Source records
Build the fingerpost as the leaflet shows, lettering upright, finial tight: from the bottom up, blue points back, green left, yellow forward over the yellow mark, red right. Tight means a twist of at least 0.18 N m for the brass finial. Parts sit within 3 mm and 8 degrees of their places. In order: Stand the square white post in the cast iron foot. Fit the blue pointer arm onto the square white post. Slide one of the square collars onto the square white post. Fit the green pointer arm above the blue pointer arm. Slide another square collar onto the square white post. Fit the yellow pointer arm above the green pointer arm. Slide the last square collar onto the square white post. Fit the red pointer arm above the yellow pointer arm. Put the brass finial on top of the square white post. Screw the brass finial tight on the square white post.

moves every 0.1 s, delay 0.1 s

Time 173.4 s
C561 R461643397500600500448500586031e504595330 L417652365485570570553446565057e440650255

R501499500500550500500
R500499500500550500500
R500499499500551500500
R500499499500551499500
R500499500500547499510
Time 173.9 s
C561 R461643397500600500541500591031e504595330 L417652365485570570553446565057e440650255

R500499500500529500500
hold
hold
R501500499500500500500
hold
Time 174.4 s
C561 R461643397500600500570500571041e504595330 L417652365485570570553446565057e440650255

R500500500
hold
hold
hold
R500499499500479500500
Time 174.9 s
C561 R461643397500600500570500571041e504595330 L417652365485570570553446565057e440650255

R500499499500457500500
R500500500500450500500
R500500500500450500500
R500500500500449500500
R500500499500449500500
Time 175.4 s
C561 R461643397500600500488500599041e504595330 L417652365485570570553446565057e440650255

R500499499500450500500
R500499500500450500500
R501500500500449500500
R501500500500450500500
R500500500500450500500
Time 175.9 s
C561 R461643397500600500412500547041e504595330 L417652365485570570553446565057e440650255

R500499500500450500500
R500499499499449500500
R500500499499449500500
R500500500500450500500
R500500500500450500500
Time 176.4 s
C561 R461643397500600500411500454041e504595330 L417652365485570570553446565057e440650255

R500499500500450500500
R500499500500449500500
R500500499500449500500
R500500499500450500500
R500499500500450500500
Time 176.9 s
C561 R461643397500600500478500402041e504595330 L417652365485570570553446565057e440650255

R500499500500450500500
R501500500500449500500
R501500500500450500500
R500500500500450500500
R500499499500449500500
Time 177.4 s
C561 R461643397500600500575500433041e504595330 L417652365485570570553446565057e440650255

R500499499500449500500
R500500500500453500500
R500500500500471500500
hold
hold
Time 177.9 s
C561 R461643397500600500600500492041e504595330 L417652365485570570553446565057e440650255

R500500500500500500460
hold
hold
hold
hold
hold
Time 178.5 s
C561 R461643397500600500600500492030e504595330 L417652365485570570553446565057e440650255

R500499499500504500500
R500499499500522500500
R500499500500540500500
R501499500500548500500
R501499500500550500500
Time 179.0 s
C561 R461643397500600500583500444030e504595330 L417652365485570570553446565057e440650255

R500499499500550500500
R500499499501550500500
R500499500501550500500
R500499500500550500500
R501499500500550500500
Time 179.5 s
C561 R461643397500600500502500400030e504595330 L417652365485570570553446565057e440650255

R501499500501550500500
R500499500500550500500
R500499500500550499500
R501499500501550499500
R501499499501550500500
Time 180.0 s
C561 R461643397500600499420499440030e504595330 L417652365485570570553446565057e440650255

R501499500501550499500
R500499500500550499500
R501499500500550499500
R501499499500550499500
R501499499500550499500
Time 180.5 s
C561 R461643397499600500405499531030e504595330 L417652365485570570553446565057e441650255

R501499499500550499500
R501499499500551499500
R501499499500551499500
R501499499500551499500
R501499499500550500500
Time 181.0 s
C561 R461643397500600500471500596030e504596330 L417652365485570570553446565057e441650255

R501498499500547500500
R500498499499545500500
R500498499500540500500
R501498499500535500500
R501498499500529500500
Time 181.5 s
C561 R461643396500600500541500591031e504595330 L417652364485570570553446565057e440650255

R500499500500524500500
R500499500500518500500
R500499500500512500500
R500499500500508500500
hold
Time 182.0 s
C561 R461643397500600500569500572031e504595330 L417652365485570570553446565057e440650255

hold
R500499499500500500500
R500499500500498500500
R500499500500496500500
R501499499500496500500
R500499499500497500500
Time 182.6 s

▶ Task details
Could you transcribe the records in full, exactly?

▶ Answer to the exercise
Build the fingerpost as the leaflet shows, lettering upright, finial tight: from the bottom up, blue points back, green left, yellow forward over the yellow mark, red right. Tight means a twist of at least 0.18 N m for the brass finial. Parts sit within 3 mm and 8 degrees of their places. In order: Stand the square white post in the cast iron foot. Fit the blue pointer arm onto the square white post. Slide one of the square collars onto the square white post. Fit the green pointer arm above the blue pointer arm. Slide another square collar onto the square white post. Fit the yellow pointer arm above the green pointer arm. Slide the last square collar onto the square white post. Fit the red pointer arm above the yellow pointer arm. Put the brass finial on top of the square white post. Screw the brass finial tight on the square white post.

moves every 0.1 s, delay 0.1 s

Time 173.4 s
C561 R461643397500600500448500586031e504595330 L417652365485570570553446565057e440650255

R501499500500550500500
R500499500500550500500
R500499499500551500500
R500499499500551499500
R500499500500547499510
Time 173.9 s
C561 R461643397500600500541500591031e504595330 L417652365485570570553446565057e440650255

R500499500500529500500
hold
hold
R501500499500500500500
hold
Time 174.4 s
C561 R461643397500600500570500571041e504595330 L417652365485570570553446565057e440650255

R500500500
hold
hold
hold
R500499499500479500500
Time 174.9 s
C561 R461643397500600500570500571041e504595330 L417652365485570570553446565057e440650255

R500499499500457500500
R500500500500450500500
R500500500500450500500
R500500500500449500500
R500500499500449500500
Time 175.4 s
C561 R461643397500600500488500599041e504595330 L417652365485570570553446565057e440650255

R500499499500450500500
R500499500500450500500
R501500500500449500500
R501500500500450500500
R500500500500450500500
Time 175.9 s
C561 R461643397500600500412500547041e504595330 L417652365485570570553446565057e440650255

R500499500500450500500
R500499499499449500500
R500500499499449500500
R500500500500450500500
R500500500500450500500
Time 176.4 s
C561 R461643397500600500411500454041e504595330 L417652365485570570553446565057e440650255

R500499500500450500500
R500499500500449500500
R500500499500449500500
R500500499500450500500
R500499500500450500500
Time 176.9 s
C561 R461643397500600500478500402041e504595330 L417652365485570570553446565057e440650255

R500499500500450500500
R501500500500449500500
R501500500500450500500
R500500500500450500500
R500499499500449500500
Time 177.4 s
C561 R461643397500600500575500433041e504595330 L417652365485570570553446565057e440650255

R500499499500449500500
R500500500500453500500
R500500500500471500500
hold
hold
Time 177.9 s
C561 R461643397500600500600500492041e504595330 L417652365485570570553446565057e440650255

R500500500500500500460
hold
hold
hold
hold
hold
Time 178.5 s
C561 R461643397500600500600500492030e504595330 L417652365485570570553446565057e440650255

R500499499500504500500
R500499499500522500500
R500499500500540500500
R501499500500548500500
R501499500500550500500
Time 179.0 s
C561 R461643397500600500583500444030e504595330 L417652365485570570553446565057e440650255

R500499499500550500500
R500499499501550500500
R500499500501550500500
R500499500500550500500
R501499500500550500500
Time 179.5 s
C561 R461643397500600500502500400030e504595330 L417652365485570570553446565057e440650255

R501499500501550500500
R500499500500550500500
R500499500500550499500
R501499500501550499500
R501499499501550500500
Time 180.0 s
C561 R461643397500600499420499440030e504595330 L417652365485570570553446565057e440650255

R501499500501550499500
R500499500500550499500
R501499500500550499500
R501499499500550499500
R501499499500550499500
Time 180.5 s
C561 R461643397499600500405499531030e504595330 L417652365485570570553446565057e441650255

R501499499500550499500
R501499499500551499500
R501499499500551499500
R501499499500551499500
R501499499500550500500
Time 181.0 s
C561 R461643397500600500471500596030e504596330 L417652365485570570553446565057e441650255

R501498499500547500500
R500498499499545500500
R500498499500540500500
R501498499500535500500
R501498499500529500500
Time 181.5 s
C561 R461643396500600500541500591031e504595330 L417652364485570570553446565057e440650255

R500499500500524500500
R500499500500518500500
R500499500500512500500
R500499500500508500500
hold
Time 182.0 s
C561 R461643397500600500569500572031e504595330 L417652365485570570553446565057e440650255

hold
R500499499500500500500
R500499500500498500500
R500499500500496500500
R501499499500496500500
R500499499500497500500
Time 182.6 s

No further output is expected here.